Они молча обогнули толстопузый «Си».

— Ведите людей на посадку! — спокойно приказал Флойд

— Слушаюсь.

Первым, кого увидел Джин, был джамп-мастер: плечистый человек, с крючковатым, с римской горбинкой носом, с широкими, массивными плечами и серо-голубыми глазами.

— А ну, веселей! — прикрикнул он на десантников, медленно ползущих по трапу — В вашем возрасте я был гуттаперчевым и переходил на спор через площадь на руках…

Они летели на высоте свыше двадцати пяти тысяч футов. Под ними менялись только формы и цвет облаков, но и об этом никто не знал, так как шторы на всех иллюминаторах самолета были плотно задраены. Компасы лежали где-то в контейнере, и невозможно было определиться.

Как ни прикидывали, а арктическое белье путало карты любых предположений.

Берди трижды с загадочным видом выходил в туалет и возвращался оттуда повеселевшим.

Бастер спал почти весь полет.

В последнюю тридцатиминутку его разбудил бортмеханик.

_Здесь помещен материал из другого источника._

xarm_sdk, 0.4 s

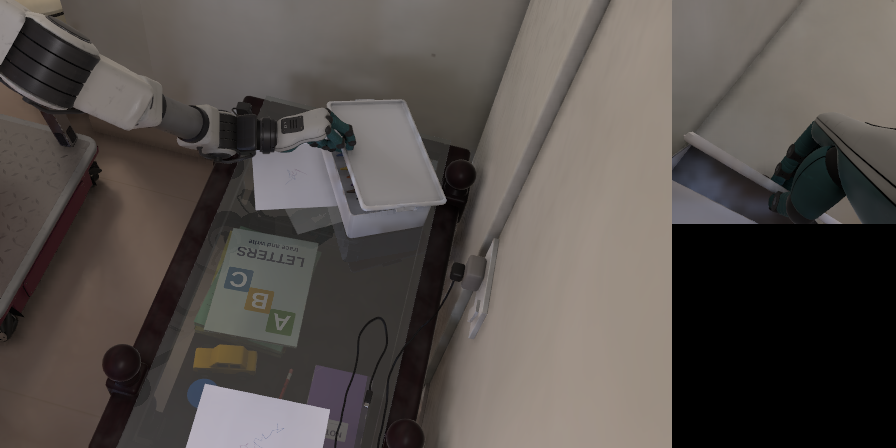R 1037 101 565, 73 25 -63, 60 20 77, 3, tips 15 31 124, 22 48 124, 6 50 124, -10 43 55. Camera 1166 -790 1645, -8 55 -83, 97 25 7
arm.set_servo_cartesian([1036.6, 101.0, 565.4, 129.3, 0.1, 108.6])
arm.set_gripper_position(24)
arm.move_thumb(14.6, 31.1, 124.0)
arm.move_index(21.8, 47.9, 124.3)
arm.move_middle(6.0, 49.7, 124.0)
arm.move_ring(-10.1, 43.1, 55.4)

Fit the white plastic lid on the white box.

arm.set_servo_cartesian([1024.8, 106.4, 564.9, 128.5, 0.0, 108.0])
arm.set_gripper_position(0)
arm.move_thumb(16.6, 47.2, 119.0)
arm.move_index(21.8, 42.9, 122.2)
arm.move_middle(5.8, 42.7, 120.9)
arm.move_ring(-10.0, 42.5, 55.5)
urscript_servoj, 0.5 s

— Бутерброд, кофе? — предложил тот.

— Храню живот перед прыжком. Главное — пустой живот, — не открывая глаз, пробормотал Бастер.

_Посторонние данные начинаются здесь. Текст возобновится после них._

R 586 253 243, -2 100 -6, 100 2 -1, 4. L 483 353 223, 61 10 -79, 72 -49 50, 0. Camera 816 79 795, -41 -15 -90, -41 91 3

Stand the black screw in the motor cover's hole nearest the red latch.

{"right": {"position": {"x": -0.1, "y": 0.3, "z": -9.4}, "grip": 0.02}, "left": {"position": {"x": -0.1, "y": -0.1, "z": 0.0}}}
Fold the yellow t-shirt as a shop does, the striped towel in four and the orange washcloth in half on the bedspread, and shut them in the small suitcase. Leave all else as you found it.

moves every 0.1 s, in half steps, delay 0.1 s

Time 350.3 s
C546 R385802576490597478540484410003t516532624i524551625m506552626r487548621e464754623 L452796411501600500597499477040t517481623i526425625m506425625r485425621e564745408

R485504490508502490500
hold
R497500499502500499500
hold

— Нужно подкрепиться! — настаивал бортмеханик.

— Убирайся! — наконец-то проснулся Бастер.

Сонни играл с Тэксом в «лавитора». Они плавно бросали друг другу раскрытый «спринг-найф». Тот, кто не ловил нож за ручку, проигрывал доллар.

Это кончилось тем, что они поссорились и съездили друг другу по роже. Им пригрозил джамп-мастер, и спорщики присмирели.

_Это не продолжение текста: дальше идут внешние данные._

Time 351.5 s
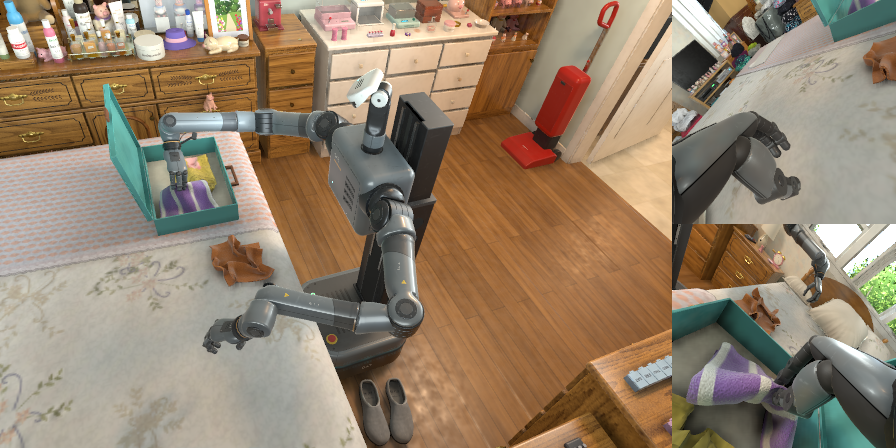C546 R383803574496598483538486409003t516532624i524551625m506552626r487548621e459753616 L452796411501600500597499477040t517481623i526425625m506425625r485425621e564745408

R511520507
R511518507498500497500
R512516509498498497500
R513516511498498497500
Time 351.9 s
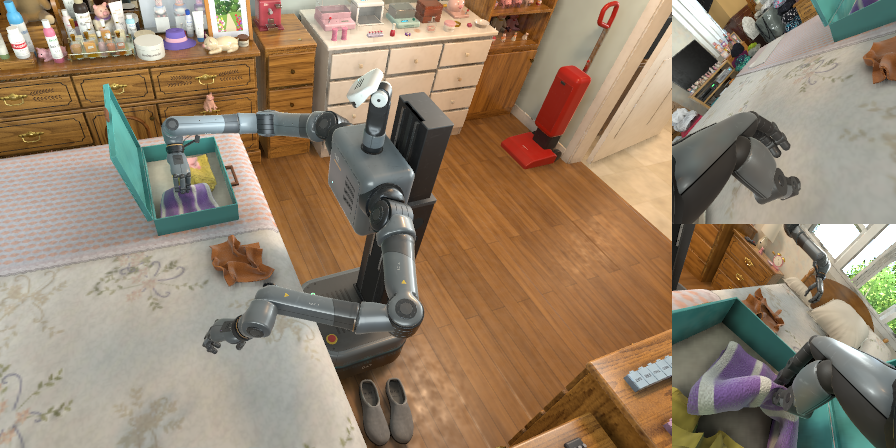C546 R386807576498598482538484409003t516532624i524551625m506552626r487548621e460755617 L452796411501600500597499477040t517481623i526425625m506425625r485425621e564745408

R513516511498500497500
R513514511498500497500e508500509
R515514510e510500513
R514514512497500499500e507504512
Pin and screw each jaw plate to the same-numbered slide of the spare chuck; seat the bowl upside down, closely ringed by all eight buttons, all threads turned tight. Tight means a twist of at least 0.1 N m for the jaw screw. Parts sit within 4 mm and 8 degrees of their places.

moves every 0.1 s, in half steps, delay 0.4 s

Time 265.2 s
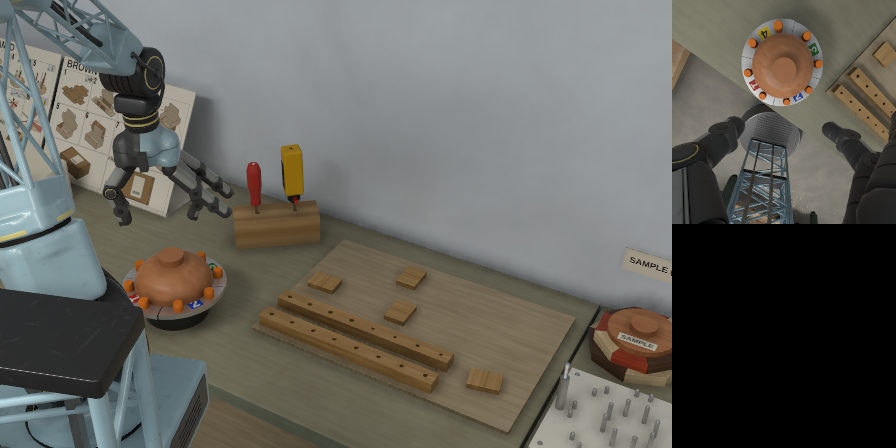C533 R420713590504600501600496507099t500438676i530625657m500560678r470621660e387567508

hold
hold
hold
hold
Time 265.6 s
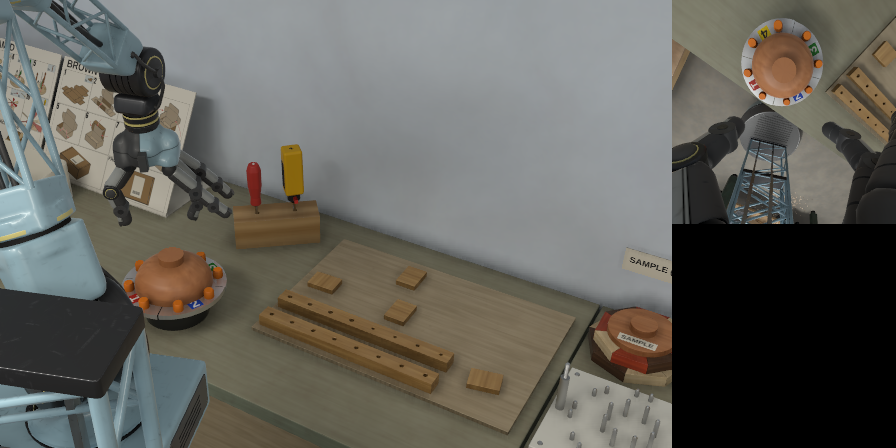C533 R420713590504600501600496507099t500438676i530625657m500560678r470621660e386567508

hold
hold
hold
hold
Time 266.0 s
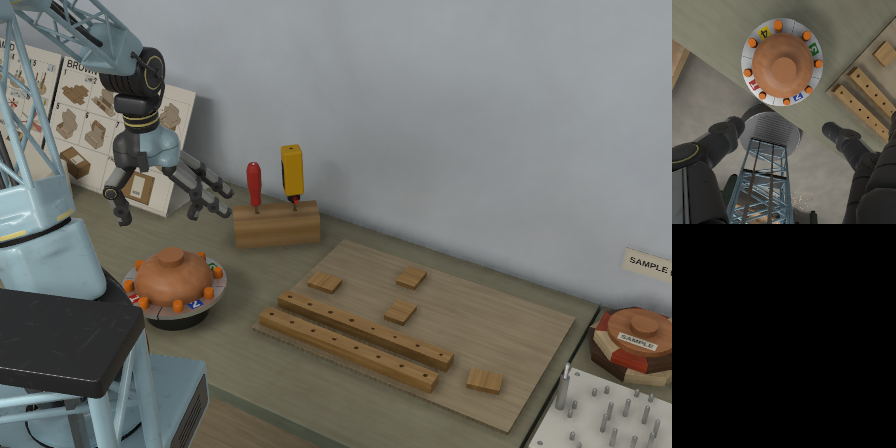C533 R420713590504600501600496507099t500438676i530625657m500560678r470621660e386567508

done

Доминико сидел за Джином, крайним справа. Он был бледен. Джину казалось, что его мутит от страха. Черные подглазники итальянца теперь особенно резко подчеркивали его матово-бледное лицо.

Джин и Флойд то дремали, то говорили о чем-то отвлеченном.

После снижения до высоты 1200 футов самолет начало бросать из стороны в сторону — это летчик менял курс, сбивая с толку наземные радары.

— Прыгать будем с тысячи футов, — сказал Флойд, вытянув ноги поудобней. — Интересно, где вы были, Джин, в это время в прошлом году?

— Играл в кегельбане, построенном миллиардером Аристотелем Онассисом. Это напротив его же казино в Монте-Карло.

— А я лежал в госпитале после ранения в Лаосе. Меня подстрелили солдаты Патет-Лао. В госпитале всегда хорошо лежится после того, как снимут швы… Розовый рубец еще тянет, он кажется непрочным, но его края уже схвачены намертво. В такое время неплохо подружиться с медсестренкой. У меня была самая красивая — Банни. Я ее называл Блэк Банни — Черный Кролик. Она была мне по пояс и говорила так, словно полоскала воду в горле.

— Вы, оказывается, лирик, Лакки.

— Нет. Мне просто было тогда хорошо. Наши палатки стояли входом к морю. Дул бриз. Мои соседи — все ходячие. И мы с ней встречались… Солдат, Джин, живет на войне от ранения до ранения, от отпуска до отпуска, от женщины до женщины. — Флойд посмотрел на часы.

Джин заметил, что они были крупные, с толстой секундной стрелкой, фосфоресцирующие, на широком золотом браслете, охватывающем широкое запястье.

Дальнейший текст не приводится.